CONCLUSIONS: It is necessary to obtain not less than 2.0 cm of PM distance in early-stage disease, while PM distance was not associated with long-term survival in later and more aggressive stages of disease because more advanced GC is a systemic disease. Different types of patients should be considered for removal of an individualized PM distance intra-operatively. We developed a universally applicable prediction model for accurately determining the 1-year, 3-year and 5-year DFS and OS of GC patients according to their preoperative clinicopathologic characteristics and PM distance.

Introduction

Gastric cancer (GC) has become a significant cause of cancer-related deaths worldwide (1-3).
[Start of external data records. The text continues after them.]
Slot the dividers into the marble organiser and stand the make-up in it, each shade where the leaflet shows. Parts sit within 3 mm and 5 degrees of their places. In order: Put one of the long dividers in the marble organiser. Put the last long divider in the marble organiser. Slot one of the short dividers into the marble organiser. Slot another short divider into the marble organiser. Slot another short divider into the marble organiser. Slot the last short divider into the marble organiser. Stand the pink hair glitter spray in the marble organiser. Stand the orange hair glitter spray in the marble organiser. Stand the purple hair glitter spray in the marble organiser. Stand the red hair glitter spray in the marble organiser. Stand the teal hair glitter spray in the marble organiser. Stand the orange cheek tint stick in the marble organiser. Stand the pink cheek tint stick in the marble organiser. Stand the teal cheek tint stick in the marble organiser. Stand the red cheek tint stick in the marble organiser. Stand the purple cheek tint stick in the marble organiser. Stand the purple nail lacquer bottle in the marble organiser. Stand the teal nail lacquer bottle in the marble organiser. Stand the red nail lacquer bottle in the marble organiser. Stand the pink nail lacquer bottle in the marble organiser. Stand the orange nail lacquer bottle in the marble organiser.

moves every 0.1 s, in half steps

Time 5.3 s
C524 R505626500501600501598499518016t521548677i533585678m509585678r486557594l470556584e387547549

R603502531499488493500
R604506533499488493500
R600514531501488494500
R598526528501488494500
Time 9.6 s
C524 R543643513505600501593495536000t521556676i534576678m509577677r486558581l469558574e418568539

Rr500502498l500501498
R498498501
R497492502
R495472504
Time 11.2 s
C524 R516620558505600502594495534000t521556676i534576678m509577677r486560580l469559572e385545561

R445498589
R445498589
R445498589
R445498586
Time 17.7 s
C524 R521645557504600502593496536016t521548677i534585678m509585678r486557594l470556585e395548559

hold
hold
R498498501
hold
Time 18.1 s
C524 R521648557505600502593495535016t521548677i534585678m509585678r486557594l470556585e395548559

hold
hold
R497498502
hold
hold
Radical resection is still the only proven and potentially curative treatment for GC without distant metastasis (4,5). A range of proximal margin (PM) distance has been advocated for distal gastric adenocarcinoma in previous studies (6-10); however, the specific margin width remains debatable. To ensure radical resection of the tumor, some surgeons prefer to get a wider margin, but reducing the margin width during resection has been associated with better quality of life, easier digestive tract reconstruction and a lower incidence of complications. Therefore, it is imperative to identify optimal margins of excision to reduce postoperative recurrence and complications and to increase postoperative quality of life in patients with GC.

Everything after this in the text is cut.